Major Resolved View vendor source →

Ryft Pay experienced a major incident on November 24, 2025 affecting Payments API, lasting 15m. The incident has been resolved; the full update timeline is below.

Started
Nov 24, 2025, 05:40 PM UTC
Resolved
Nov 24, 2025, 05:55 PM UTC
Duration
15m
Detected by Pingoru
Nov 24, 2025, 05:40 PM UTC

Affected components

Payments API

Update timeline

  1. investigating Nov 24, 2025, 05:51 PM UTC

    We are currently investigating this issue.

  2. identified Nov 24, 2025, 05:51 PM UTC

    The issue has been identified and a fix is being implemented.
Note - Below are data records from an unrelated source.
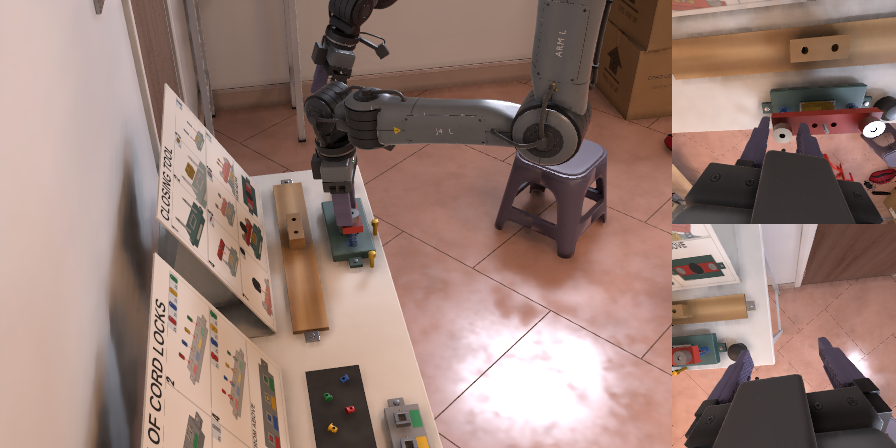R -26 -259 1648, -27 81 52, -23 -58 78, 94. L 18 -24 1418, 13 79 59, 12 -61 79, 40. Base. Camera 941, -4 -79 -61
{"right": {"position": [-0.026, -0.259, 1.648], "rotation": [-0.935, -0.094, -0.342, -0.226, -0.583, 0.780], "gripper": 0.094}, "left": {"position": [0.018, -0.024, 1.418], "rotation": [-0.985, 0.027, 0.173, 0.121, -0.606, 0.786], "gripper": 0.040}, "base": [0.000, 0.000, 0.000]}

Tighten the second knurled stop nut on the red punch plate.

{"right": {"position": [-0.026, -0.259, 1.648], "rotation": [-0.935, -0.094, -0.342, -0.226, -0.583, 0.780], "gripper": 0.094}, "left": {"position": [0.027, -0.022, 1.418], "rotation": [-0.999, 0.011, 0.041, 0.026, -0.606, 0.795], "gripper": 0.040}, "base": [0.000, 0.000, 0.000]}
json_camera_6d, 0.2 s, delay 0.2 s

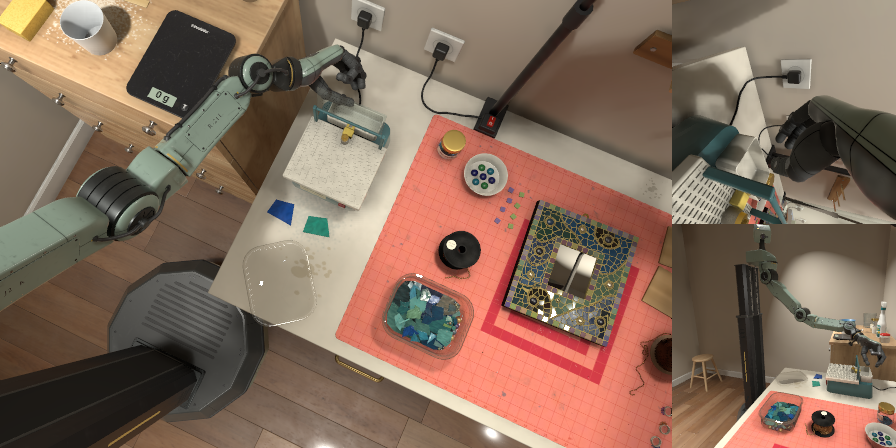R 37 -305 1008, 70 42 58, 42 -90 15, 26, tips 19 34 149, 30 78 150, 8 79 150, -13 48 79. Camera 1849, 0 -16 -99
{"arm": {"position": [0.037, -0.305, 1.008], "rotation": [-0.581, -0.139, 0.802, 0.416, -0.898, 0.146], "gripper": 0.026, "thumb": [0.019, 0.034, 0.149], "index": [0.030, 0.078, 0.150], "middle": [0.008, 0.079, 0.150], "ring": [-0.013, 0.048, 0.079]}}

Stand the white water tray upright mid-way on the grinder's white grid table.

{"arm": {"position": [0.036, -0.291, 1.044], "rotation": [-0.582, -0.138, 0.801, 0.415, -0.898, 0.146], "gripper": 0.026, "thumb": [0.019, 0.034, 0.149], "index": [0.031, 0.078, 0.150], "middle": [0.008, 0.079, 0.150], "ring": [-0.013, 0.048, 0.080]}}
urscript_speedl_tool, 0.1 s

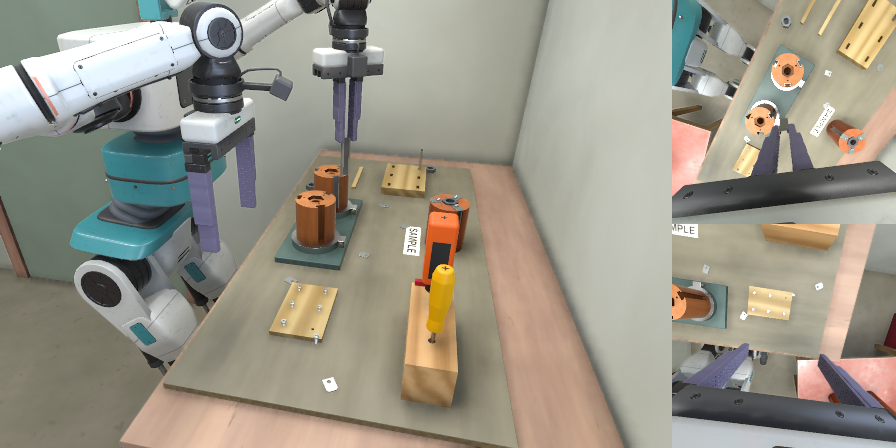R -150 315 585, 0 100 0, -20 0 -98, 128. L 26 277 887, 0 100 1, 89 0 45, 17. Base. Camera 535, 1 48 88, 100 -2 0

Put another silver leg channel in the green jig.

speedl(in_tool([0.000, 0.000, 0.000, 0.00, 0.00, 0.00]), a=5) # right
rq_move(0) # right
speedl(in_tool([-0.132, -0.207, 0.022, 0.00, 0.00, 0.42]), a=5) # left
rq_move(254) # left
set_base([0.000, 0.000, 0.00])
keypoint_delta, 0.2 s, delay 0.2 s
  3. monitoring Nov 24, 2025, 05:51 PM UTC

    The elevated error rates lasting approx 20 minutes have now been resolved. We apologise for any inconvenience caused

  4. resolved Nov 24, 2025, 05:55 PM UTC

    The incident has now been resolved.

  5. postmortem Nov 25, 2025, 09:30 AM UTC

    **Summary** The root cause of the incident was due to a faulty configuration update during a deployment. This lead to a period of time whereby the deployment partially served traffic prior to being classified as unhealthy. The impacted API resources were as follows: * `v1/payment-sessions` **Timeline** The erroneous deployment went live at 5:21pm UTC. Live traffic was switched to the new instances at 5:23pm. On-site developers noticed elevated errors originating from the new nodes at 5:25pm and initiated a rollback at 5:30pm. The rollback was completed at 5:49pm and saw an instant reduction of the errors introduced by the previous deployment. The total impact time was approx 25 minutes. **What are we doing about it?** * Developers have introduced additional measures to detect faulty configuration updates. These steps will prevent bad configuration being deployable going forward. * Improvements to our rollback policies will ensure a more timely rollback in the future * The team will make adjustments to our rolling deployments whereby live traffic will be served for a longer period of time prior to being switched over to the latest deployed instances. This gives a larger window of time in which bad updates can be detected and averted before impacting our customers.